I dont think any of this is a huge deal. 8 year old should have been in bed. 4 year old should have been less annoying and not tormented his sister. Dad shouldnt have turned the light out, mum should have not directly undermined the other parent. Maybe you all need a nap
It is a big deal. Would you seriously like if someone deliberately did things that frighten you? How would you feel? What would you think of that person? Why do you think a child is a less of a human being and should tolerate this from a person that is supposed to love, nurture and protect them?
lonelySam · 16/12/2021 09:33

@NoodlesPoodles

Thanks for all your help focusing on the non-issues here rather than the actual question which was dh's treatment of our ds and whether it was right of me to intervene. You've helped enormously 🙄
It was right of you to intervene, your DH is a cruel asshole and you should divorce him. HTH. Children don't have the same emotional regulation skills as adults should have.
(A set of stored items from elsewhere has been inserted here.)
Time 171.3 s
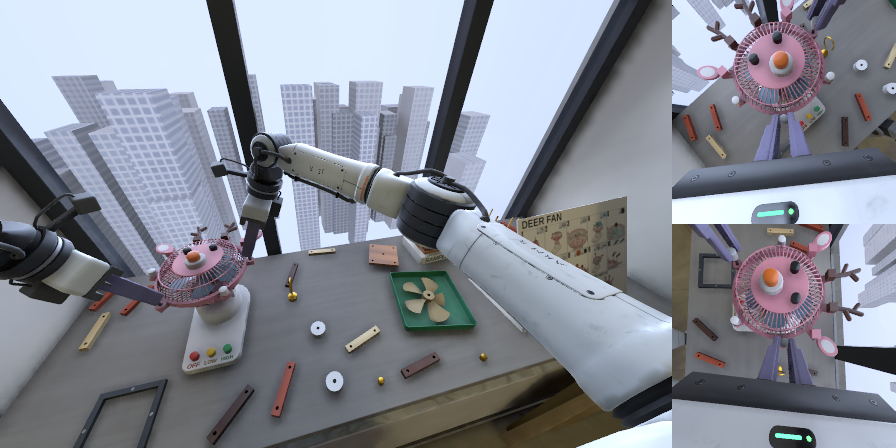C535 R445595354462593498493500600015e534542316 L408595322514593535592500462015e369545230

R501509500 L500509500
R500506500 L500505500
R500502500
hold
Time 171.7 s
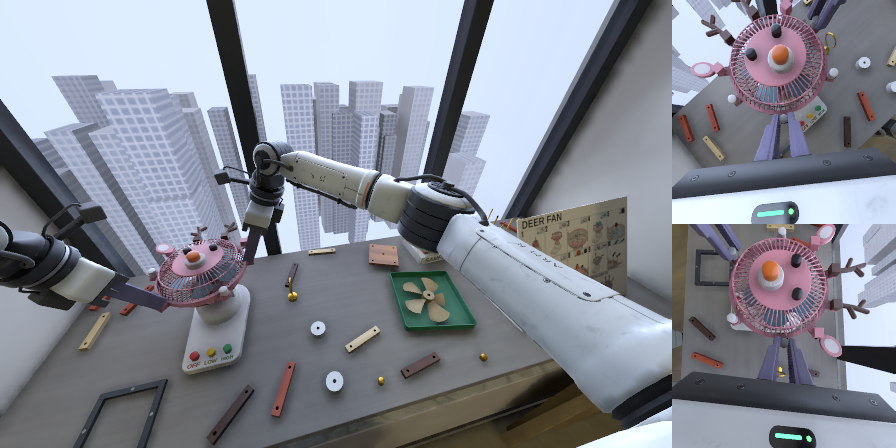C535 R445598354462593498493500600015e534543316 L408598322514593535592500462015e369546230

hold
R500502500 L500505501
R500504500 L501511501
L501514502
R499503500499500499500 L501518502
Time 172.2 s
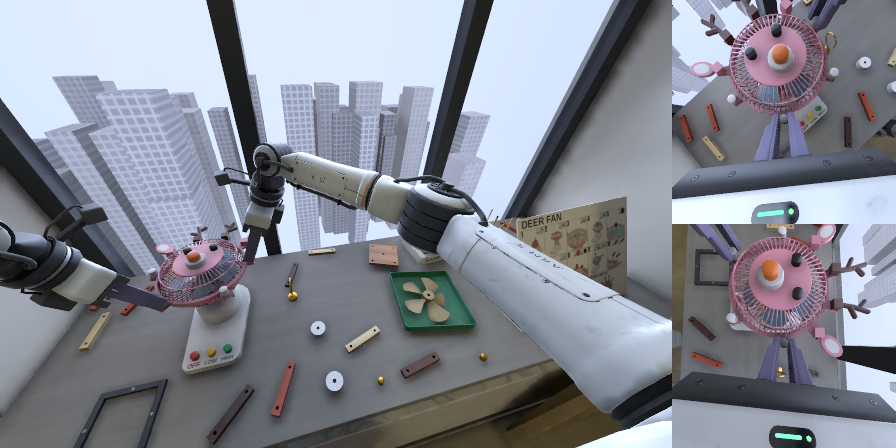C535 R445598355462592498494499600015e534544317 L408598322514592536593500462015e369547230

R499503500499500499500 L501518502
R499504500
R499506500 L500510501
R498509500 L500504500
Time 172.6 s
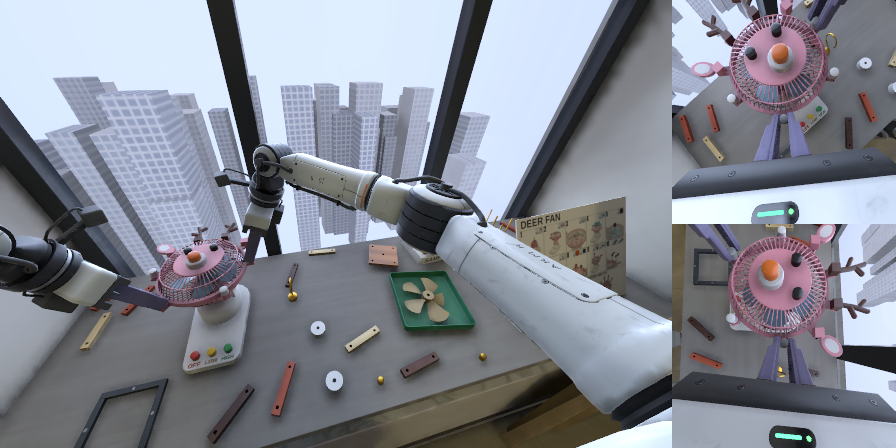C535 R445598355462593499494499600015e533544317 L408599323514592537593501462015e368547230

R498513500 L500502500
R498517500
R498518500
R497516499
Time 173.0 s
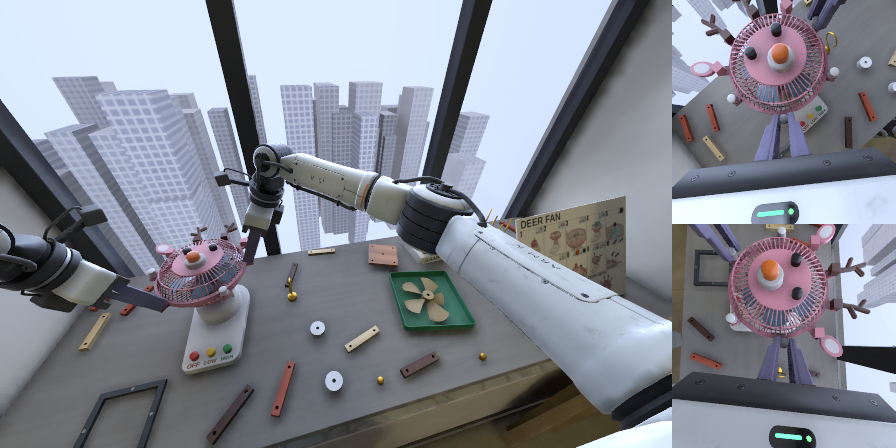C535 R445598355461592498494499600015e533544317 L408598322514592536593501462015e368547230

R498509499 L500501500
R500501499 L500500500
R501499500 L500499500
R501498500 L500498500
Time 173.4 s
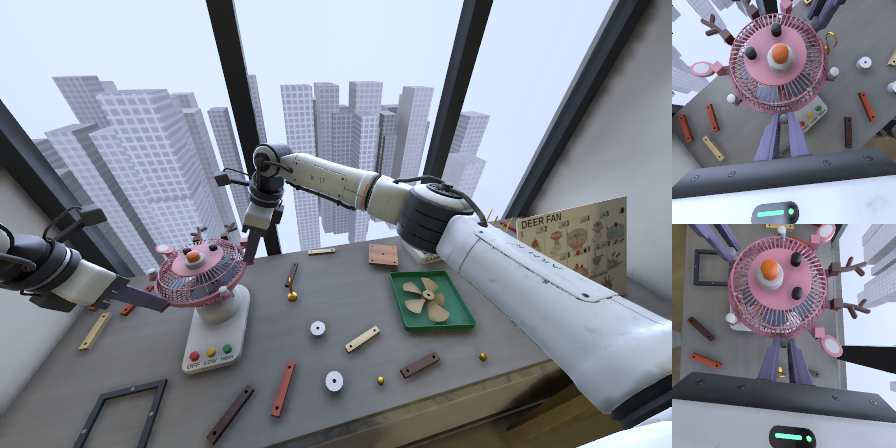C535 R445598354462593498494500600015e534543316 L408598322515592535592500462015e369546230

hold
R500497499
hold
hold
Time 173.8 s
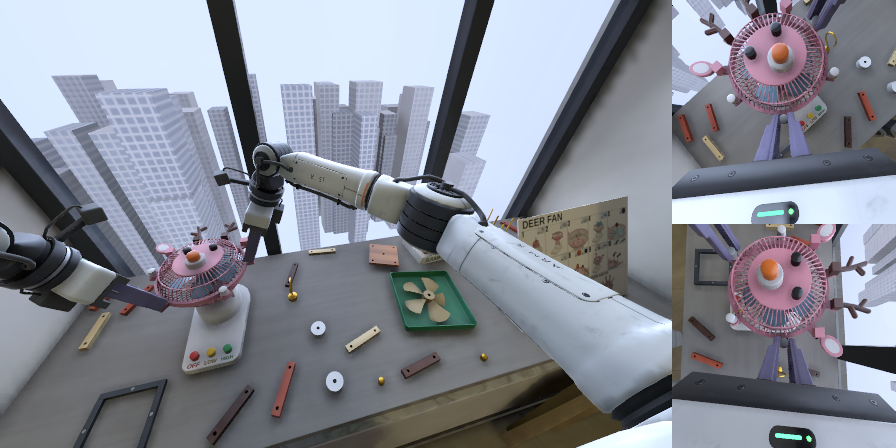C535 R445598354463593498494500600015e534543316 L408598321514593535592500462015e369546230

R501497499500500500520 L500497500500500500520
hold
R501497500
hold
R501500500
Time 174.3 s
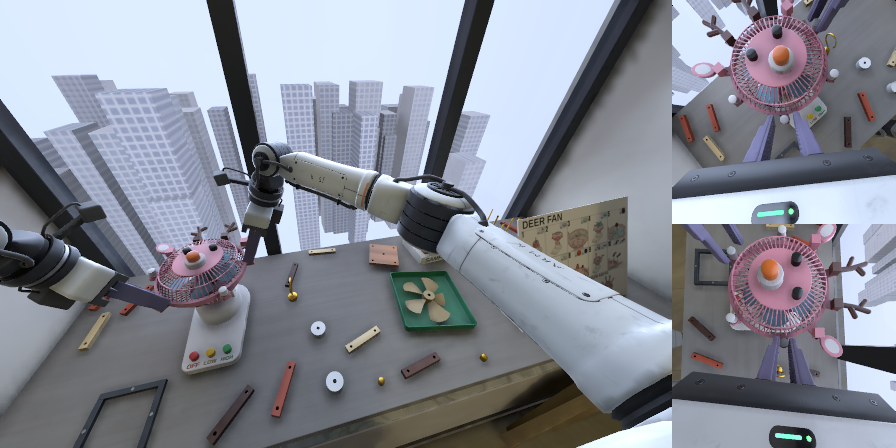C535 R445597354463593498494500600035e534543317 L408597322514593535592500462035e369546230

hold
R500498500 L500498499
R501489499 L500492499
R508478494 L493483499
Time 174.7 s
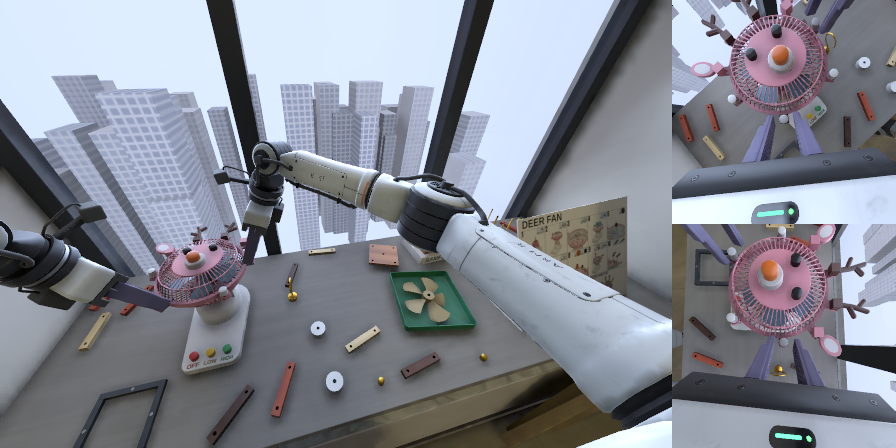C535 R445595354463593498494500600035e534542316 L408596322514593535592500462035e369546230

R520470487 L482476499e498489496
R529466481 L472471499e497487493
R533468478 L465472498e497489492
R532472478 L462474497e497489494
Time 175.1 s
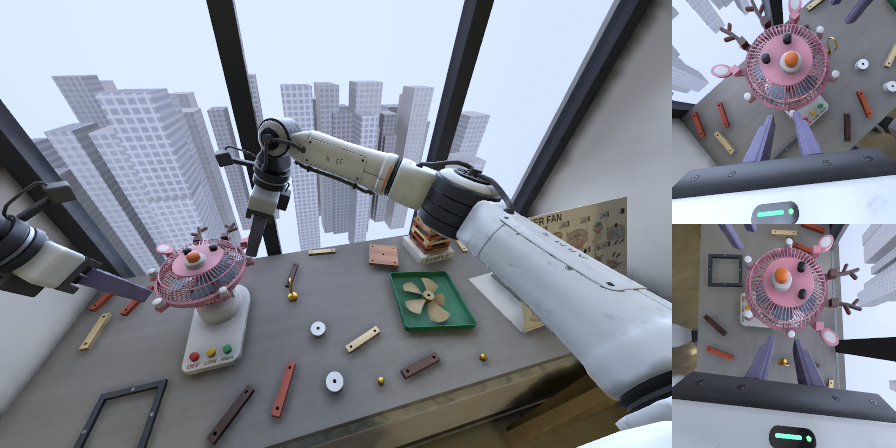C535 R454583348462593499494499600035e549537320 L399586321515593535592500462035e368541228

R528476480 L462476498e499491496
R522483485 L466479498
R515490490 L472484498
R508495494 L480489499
Yes, you should have diffuse the situation earlier but it is no excuse to locking a scared child in a small and dark hallway.
loopyapp · 16/12/2021 09:43

@NoodlesPoodles

Please, please don't think this is a personal attack on you or your son but in short I think its you who is underestimating your wee one and his behaviour given your update about your husband.

Your son is watching his main male role model and considering what you've told us about him, picking on a poorly female sibling makes a fair bit of sense.

Other more articulate folk will come along and explain in much cleverer ways than me but in short your husband is modeling abusive behaviour in his marriage and towards the children. His own childhood goes a long way towards explaining it in so much that people with trauma in early childhood are more likely to exhibit that behaviour themselves, however it is a choice.

He knows how it made him feel as a child and he's choosing the lazy option of repeating the cycle rather than working through his trauma and being better than his parents.

How you model how one responds to abuse is up to you. You can either show them that we quietly accept it and 99.9% of the parenting as the female parent or you model that abuse and sexism is unacceptable and leave.

You can't and won't change him. You can change how you respond to him

FatCatThinCat · 16/12/2021 10:27

Parent B is abusive and parent A was right to undermine them.

honeylulu · 16/12/2021 12:48

Switching the light off to punish/scare the 4 year old was cruel and B was correct to intervene.

Temporarily removing a child to a safe but boring area for a short time when they are being a pain and have ignored a warning to stop is fine. I

The root of the problem is A who does 1% parenting and goes straight to cruel mode when annoyed.

honeylulu · 16/12/2021 12:49

Sorry I got A and B the wrong way around.

Snog · 16/12/2021 13:15

4 year old was asking for parental attention. Better to direct him towards something constructive. Or if as you say he was hungry and tired to address those needs first.